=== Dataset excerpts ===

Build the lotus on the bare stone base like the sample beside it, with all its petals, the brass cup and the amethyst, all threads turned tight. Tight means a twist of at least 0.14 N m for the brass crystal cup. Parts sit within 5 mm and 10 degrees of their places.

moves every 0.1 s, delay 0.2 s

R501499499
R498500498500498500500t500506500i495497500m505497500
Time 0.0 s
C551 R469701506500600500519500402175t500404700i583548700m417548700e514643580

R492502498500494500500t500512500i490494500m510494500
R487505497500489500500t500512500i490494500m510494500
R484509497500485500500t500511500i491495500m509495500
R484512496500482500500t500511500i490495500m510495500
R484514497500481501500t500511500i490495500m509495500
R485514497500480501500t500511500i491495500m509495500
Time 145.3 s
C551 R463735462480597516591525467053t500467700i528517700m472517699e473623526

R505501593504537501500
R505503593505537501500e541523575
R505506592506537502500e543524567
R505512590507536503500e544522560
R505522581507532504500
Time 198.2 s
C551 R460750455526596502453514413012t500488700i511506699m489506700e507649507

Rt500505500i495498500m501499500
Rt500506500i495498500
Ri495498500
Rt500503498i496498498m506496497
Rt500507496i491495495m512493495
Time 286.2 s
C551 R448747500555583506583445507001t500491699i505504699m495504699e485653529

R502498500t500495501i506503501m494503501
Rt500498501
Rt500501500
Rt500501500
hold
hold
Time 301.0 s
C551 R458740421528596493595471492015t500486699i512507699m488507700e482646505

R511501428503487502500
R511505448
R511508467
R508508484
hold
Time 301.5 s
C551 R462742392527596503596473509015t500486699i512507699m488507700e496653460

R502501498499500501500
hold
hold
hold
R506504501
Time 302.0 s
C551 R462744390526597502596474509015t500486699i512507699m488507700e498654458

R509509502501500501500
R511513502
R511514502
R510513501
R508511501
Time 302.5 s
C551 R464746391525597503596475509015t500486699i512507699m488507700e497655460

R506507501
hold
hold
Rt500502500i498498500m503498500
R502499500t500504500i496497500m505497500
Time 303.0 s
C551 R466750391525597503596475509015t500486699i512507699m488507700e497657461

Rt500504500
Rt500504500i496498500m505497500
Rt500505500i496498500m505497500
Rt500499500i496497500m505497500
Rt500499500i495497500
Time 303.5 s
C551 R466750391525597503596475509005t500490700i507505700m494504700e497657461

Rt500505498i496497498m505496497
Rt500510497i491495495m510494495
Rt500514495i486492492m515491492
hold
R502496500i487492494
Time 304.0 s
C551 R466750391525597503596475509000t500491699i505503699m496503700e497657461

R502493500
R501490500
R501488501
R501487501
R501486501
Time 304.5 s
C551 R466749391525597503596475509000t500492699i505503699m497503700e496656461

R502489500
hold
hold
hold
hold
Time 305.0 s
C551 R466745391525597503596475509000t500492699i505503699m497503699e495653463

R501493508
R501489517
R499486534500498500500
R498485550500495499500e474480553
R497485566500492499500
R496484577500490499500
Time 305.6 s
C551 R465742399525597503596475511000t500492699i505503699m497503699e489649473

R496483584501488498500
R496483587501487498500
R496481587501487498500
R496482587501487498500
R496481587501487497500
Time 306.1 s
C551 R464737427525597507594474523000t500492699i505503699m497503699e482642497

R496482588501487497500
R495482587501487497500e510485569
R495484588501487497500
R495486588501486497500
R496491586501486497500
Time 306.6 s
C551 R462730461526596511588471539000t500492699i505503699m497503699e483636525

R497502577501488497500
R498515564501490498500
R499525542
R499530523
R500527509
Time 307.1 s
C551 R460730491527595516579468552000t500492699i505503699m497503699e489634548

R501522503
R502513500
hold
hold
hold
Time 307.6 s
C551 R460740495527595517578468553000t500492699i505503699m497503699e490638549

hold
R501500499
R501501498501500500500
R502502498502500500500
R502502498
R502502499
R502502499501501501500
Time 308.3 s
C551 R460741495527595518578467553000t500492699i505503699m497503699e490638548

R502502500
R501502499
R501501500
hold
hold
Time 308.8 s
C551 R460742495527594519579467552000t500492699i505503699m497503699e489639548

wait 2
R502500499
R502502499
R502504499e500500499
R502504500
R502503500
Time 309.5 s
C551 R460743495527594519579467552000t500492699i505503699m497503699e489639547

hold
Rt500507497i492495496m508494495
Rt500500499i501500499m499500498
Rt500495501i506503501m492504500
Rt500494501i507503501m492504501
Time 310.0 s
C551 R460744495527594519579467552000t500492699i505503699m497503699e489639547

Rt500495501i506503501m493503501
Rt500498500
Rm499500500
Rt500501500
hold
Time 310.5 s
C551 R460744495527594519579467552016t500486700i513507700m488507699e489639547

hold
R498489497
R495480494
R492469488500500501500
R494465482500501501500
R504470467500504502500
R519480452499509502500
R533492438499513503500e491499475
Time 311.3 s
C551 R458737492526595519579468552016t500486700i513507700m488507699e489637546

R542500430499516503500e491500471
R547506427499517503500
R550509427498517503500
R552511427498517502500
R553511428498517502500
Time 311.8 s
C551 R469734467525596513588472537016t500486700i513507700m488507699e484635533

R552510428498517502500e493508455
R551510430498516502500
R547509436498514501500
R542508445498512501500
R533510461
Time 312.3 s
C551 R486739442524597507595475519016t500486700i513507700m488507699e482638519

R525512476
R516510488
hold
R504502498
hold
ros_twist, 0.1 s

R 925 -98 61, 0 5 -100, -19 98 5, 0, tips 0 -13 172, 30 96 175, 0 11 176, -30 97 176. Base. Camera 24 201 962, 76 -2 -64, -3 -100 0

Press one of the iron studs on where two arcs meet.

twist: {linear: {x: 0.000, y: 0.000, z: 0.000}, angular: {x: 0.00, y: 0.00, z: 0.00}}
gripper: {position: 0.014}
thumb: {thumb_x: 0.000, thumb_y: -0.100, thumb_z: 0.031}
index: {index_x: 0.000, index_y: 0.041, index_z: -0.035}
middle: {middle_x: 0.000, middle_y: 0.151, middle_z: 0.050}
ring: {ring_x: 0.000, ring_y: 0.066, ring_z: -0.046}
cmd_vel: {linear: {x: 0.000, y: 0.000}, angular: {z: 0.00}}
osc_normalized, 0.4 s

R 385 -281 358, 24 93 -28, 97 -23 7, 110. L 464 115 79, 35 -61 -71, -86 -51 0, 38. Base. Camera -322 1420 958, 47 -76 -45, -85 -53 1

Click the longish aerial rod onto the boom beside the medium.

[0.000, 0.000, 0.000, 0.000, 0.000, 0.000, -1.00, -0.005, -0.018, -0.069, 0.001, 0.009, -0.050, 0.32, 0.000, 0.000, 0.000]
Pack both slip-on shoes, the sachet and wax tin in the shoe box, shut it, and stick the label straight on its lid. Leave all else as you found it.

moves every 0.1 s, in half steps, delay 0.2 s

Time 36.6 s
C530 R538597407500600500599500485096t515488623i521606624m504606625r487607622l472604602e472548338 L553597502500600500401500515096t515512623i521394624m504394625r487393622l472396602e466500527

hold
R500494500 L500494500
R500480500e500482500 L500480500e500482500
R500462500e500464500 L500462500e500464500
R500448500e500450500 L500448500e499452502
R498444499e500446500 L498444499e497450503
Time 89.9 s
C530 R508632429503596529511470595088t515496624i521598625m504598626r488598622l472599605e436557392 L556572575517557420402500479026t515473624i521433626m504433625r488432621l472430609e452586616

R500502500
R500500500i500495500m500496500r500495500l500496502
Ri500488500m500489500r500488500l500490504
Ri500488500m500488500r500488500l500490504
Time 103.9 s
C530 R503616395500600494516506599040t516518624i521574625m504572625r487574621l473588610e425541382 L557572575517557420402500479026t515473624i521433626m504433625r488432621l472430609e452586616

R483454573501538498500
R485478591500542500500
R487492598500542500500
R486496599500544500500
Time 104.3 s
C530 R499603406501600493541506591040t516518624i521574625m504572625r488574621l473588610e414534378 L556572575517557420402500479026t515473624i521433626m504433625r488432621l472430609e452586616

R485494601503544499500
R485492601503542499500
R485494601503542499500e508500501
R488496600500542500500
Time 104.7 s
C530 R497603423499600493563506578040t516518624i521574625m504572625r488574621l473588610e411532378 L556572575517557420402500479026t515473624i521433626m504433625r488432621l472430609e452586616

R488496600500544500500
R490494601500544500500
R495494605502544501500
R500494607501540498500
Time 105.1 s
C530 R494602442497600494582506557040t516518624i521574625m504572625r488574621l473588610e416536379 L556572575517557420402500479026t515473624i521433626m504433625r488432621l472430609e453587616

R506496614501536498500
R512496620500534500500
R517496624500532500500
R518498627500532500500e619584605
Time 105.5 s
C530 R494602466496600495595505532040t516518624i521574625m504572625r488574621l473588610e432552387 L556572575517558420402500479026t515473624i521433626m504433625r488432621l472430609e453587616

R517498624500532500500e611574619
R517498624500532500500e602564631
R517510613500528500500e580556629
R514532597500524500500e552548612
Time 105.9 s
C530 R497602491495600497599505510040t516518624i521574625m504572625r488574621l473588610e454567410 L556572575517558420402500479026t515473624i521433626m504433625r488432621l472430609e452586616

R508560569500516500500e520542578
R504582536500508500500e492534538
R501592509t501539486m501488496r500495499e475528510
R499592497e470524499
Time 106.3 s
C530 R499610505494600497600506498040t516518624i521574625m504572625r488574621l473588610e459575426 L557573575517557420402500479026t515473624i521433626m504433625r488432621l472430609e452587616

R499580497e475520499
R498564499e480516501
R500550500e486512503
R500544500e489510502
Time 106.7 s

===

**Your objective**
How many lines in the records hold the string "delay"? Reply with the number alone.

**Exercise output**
2